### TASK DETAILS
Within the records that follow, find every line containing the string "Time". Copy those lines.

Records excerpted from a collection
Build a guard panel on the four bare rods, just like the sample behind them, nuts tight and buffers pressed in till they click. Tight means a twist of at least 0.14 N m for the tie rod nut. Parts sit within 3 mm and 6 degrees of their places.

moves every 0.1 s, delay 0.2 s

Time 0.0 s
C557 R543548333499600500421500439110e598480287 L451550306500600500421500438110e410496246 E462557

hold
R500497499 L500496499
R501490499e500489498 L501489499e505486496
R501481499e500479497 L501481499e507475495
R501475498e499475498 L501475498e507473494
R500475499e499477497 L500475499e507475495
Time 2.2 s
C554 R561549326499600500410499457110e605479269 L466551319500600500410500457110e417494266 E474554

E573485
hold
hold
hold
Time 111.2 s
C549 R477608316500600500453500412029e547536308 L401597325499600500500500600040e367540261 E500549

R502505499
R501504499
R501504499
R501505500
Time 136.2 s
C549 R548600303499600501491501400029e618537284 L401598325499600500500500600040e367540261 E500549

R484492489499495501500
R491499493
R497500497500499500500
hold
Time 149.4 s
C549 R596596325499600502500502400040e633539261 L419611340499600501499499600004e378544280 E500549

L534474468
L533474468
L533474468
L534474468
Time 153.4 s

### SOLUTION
Time 0.0 s
Time 2.2 s
Time 111.2 s
Time 136.2 s
Time 149.4 s
Time 153.4 s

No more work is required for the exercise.